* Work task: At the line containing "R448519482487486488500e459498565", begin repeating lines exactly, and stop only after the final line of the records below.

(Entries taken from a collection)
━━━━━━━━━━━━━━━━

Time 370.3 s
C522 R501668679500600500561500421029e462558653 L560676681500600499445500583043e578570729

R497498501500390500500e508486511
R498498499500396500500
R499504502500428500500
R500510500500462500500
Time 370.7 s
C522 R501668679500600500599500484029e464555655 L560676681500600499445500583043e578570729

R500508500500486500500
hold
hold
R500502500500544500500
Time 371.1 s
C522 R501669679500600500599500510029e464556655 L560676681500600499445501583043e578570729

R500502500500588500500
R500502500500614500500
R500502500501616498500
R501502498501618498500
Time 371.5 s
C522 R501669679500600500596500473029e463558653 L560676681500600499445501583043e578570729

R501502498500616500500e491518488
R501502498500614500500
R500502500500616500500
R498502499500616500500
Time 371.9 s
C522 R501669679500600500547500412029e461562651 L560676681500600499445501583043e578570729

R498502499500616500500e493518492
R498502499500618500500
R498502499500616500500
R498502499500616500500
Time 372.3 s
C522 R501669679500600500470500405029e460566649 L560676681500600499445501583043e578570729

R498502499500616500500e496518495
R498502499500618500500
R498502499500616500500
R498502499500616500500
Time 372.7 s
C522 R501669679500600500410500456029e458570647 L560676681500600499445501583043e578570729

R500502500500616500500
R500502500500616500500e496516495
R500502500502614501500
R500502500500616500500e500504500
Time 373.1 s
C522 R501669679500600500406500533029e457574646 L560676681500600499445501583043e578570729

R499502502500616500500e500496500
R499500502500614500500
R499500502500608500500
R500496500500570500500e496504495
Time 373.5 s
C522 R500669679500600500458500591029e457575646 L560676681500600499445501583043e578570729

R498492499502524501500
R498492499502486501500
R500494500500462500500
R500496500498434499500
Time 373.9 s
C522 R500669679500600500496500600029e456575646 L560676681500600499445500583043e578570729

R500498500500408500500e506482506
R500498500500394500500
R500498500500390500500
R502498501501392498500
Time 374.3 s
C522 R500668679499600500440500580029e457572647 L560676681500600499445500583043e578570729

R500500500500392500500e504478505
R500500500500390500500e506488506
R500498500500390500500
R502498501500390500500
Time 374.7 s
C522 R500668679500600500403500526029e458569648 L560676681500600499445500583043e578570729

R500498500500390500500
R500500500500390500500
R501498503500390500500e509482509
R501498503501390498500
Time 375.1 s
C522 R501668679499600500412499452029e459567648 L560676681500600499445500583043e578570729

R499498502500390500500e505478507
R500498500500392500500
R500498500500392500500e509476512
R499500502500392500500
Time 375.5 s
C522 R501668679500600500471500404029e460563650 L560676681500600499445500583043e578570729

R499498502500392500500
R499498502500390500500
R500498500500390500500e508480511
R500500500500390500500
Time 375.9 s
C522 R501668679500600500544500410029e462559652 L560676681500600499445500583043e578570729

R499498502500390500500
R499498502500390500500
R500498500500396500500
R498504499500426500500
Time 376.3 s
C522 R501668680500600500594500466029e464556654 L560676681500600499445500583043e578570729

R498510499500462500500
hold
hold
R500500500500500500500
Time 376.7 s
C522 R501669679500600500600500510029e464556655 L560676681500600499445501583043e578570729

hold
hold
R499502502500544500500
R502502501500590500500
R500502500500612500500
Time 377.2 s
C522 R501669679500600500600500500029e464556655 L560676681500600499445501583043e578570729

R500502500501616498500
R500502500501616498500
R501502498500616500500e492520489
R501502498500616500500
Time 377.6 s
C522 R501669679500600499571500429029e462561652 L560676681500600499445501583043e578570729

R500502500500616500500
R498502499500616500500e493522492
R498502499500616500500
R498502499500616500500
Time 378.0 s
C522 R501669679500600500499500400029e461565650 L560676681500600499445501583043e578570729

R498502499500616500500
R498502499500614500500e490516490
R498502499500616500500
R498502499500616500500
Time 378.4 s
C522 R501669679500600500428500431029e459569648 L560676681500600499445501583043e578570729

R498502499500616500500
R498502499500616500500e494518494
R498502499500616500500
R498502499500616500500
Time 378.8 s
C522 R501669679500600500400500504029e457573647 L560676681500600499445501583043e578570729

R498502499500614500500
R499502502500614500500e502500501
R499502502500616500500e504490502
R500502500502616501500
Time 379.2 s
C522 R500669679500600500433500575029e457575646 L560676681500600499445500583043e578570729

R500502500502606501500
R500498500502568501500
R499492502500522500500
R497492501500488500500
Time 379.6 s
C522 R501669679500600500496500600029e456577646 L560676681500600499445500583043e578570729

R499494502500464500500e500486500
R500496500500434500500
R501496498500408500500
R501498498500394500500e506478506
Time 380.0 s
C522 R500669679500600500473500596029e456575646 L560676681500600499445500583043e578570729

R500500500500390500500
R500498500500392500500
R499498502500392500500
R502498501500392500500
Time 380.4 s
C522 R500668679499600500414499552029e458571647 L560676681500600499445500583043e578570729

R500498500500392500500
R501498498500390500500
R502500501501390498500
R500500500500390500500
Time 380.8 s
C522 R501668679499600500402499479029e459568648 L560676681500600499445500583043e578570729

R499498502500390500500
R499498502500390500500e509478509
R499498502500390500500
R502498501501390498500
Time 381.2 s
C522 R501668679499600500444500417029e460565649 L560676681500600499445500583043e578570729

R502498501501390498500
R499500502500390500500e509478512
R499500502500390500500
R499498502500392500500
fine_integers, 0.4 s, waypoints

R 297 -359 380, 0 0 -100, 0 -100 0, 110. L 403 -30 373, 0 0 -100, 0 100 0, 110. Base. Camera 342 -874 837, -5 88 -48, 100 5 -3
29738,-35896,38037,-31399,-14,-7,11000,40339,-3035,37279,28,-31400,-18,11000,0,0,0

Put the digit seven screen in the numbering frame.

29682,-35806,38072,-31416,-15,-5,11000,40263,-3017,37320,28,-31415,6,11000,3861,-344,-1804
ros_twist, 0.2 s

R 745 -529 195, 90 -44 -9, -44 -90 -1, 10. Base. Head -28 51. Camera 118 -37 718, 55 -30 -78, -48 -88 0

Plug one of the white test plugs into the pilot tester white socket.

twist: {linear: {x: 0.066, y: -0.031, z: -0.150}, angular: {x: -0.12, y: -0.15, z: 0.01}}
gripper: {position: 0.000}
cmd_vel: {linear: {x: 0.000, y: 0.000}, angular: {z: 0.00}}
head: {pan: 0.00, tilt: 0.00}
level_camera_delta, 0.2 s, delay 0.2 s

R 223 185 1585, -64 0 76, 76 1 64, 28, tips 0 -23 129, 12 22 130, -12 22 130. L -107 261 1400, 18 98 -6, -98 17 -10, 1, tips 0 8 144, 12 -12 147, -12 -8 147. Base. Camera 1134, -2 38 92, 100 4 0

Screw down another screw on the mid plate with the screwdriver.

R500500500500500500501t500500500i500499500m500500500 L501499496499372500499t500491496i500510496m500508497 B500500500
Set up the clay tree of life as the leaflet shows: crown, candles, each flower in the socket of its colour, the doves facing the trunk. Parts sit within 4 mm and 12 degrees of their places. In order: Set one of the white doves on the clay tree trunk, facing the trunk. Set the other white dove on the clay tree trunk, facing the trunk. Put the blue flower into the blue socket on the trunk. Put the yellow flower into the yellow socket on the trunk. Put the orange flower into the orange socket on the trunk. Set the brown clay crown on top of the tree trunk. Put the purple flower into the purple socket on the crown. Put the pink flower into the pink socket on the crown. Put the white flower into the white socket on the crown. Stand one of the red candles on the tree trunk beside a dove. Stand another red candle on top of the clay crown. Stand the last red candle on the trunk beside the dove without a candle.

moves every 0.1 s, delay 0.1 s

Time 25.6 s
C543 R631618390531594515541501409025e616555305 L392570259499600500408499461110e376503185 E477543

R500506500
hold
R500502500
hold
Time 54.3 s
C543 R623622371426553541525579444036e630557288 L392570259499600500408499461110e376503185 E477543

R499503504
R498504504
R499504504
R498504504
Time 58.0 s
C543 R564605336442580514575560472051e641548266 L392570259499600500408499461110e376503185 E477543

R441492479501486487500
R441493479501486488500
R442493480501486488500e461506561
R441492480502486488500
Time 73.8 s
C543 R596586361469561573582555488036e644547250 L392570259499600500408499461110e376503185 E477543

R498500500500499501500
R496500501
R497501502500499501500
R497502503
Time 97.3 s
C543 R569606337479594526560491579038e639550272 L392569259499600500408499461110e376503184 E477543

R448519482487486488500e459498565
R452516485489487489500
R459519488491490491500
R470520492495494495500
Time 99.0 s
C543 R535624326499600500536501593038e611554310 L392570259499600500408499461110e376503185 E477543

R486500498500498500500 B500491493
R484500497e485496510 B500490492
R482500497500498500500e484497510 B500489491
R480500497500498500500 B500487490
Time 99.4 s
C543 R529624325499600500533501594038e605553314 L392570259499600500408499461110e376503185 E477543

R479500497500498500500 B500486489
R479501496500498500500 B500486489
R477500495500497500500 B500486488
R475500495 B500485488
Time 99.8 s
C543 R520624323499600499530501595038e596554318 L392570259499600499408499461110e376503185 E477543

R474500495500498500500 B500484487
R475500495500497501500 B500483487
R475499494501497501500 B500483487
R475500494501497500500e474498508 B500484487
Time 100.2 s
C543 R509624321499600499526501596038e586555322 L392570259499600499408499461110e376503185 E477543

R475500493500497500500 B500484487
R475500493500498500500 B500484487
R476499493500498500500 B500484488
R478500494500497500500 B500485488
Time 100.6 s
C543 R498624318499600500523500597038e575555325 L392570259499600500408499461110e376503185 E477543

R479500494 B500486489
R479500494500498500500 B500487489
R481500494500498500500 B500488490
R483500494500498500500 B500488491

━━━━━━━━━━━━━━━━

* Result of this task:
R448519482487486488500e459498565
R452516485489487489500
R459519488491490491500
R470520492495494495500
Time 99.0 s
C543 R535624326499600500536501593038e611554310 L392570259499600500408499461110e376503185 E477543

R486500498500498500500 B500491493
R484500497e485496510 B500490492
R482500497500498500500e484497510 B500489491
R480500497500498500500 B500487490
Time 99.4 s
C543 R529624325499600500533501594038e605553314 L392570259499600500408499461110e376503185 E477543

R479500497500498500500 B500486489
R479501496500498500500 B500486489
R477500495500497500500 B500486488
R475500495 B500485488
Time 99.8 s
C543 R520624323499600499530501595038e596554318 L392570259499600499408499461110e376503185 E477543

R474500495500498500500 B500484487
R475500495500497501500 B500483487
R475499494501497501500 B500483487
R475500494501497500500e474498508 B500484487
Time 100.2 s
C543 R509624321499600499526501596038e586555322 L392570259499600499408499461110e376503185 E477543

R475500493500497500500 B500484487
R475500493500498500500 B500484487
R476499493500498500500 B500484488
R478500494500497500500 B500485488
Time 100.6 s
C543 R498624318499600500523500597038e575555325 L392570259499600500408499461110e376503185 E477543

R479500494 B500486489
R479500494500498500500 B500487489
R481500494500498500500 B500488490
R483500494500498500500 B500488491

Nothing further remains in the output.